20.2.2 Each party agrees that it shall have no remedies in respect of any statement, representation, assurance or warranty (whether made innocently or negligently) that is not set out in the Contract. Each party agrees that it shall have no claim for innocent or negligent misrepresentation or negligent misstatement based on any statement in the Contract.
20.3 Variation. No variation of this Contract shall be effective unless it is in writing and signed by the parties (or their authorised representatives).
20.4 Waiver. No failure or delay by a party to exercise any right or remedy provided under the Contract or by law shall constitute a waiver of that or any other right or remedy, nor shall it prevent or restrict the further exercise of that or any other right or remedy. No single or partial exercise of such right or remedy shall prevent or restrict the further exercise of that or any other right or remedy.
20.5 Severance. If any provision or part-provision of the Contract is or becomes invalid, illegal or unenforceable, it shall be deemed modified to the minimum extent necessary to make it valid, legal and enforceable. If such modification is not possible, the relevant provision or part-provision shall be deemed deleted. Any modification to or deletion of a provision or part-provision under this clause shall not affect the validity and enforceability of the rest of the Contract.

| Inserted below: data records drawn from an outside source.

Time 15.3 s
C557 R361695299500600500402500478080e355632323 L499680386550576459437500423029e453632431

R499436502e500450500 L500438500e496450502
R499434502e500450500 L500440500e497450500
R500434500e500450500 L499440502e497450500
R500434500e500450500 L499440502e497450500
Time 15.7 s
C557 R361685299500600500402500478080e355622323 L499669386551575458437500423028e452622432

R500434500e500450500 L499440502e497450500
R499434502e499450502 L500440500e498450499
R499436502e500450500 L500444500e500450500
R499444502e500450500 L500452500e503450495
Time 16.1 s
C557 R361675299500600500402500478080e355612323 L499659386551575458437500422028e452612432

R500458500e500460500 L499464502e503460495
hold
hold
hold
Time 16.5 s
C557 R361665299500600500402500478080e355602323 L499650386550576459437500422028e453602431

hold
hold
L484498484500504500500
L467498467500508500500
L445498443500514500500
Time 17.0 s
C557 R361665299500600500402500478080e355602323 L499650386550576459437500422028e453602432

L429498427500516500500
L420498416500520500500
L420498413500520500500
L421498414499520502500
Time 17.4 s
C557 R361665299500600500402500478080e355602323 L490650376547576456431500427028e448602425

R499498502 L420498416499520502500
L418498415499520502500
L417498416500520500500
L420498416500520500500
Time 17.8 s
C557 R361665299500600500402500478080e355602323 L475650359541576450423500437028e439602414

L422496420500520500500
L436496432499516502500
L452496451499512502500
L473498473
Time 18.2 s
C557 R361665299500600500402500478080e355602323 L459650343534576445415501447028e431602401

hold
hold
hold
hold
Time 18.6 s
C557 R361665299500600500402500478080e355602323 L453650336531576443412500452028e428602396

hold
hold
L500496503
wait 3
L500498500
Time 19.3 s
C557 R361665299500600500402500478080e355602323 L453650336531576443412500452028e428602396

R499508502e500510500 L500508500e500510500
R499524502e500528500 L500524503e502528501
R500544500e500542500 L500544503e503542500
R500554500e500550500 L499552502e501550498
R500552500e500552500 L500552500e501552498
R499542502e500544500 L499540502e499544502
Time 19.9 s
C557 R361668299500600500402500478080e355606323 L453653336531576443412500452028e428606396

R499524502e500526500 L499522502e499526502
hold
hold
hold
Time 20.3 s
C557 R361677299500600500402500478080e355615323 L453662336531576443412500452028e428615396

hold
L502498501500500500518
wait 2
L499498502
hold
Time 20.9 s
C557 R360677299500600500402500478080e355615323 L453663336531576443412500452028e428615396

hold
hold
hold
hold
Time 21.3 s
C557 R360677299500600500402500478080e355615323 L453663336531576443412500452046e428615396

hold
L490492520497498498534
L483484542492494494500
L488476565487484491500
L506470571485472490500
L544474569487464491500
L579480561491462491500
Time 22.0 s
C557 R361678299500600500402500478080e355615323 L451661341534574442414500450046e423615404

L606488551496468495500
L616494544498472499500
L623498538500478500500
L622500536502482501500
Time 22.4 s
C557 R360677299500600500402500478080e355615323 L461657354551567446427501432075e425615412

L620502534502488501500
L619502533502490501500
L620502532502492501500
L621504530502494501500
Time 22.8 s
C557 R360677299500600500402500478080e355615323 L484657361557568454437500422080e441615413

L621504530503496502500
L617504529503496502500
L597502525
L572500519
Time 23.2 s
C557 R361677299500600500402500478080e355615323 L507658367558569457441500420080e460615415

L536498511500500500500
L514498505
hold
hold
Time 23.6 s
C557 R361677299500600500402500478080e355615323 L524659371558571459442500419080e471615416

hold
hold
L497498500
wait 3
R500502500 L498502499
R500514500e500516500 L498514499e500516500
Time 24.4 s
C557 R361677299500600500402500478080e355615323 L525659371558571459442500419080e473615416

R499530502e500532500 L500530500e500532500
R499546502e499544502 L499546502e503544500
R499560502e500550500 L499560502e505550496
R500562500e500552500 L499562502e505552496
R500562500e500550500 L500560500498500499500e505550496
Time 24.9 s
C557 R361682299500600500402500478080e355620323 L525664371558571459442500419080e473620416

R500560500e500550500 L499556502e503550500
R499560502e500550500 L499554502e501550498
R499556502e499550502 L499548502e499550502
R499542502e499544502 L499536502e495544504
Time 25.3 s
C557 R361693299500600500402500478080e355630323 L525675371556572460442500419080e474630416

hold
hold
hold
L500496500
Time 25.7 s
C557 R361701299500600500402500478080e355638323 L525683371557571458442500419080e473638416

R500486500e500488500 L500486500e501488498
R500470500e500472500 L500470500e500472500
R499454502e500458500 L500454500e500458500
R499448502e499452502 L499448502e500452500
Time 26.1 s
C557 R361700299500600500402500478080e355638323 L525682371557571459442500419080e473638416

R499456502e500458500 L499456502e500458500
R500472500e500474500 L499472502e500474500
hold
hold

20.6 Third party rights. A person who is not a party to the Contract shall not have any rights to enforce its terms as though it were a party to it and the provisions of the Contracts (Rights of Third Parties) Act 1999 are hereby excluded to the fullest extent permitted by law.
22.9 Jurisdiction.
22.9.1 Where the Customer is a Business, each party irrevocably agrees that the courts of England and Wales shall have exclusive jurisdiction to settle any dispute or claim (including non-contractual disputes or claims) arising out of or in connection with this Contract or its subject matter or formation.
22.9.2 Where the Customer is a Consumer, if the Customer lives in Scotland in can bring legal proceedings under the Contract in either the Scottish or the English courts. If the Customer lives in Northern Ireland it can bring legal proceedings in respect of the products in either the Northern Irish or the English courts.
20.7 Governing law. The Contract, and any dispute or claim (including non-contractual disputes or claims) arising out of or in connection with it or its subject matter or formation, shall be governed by and construed in accordance with the law of England and Wales.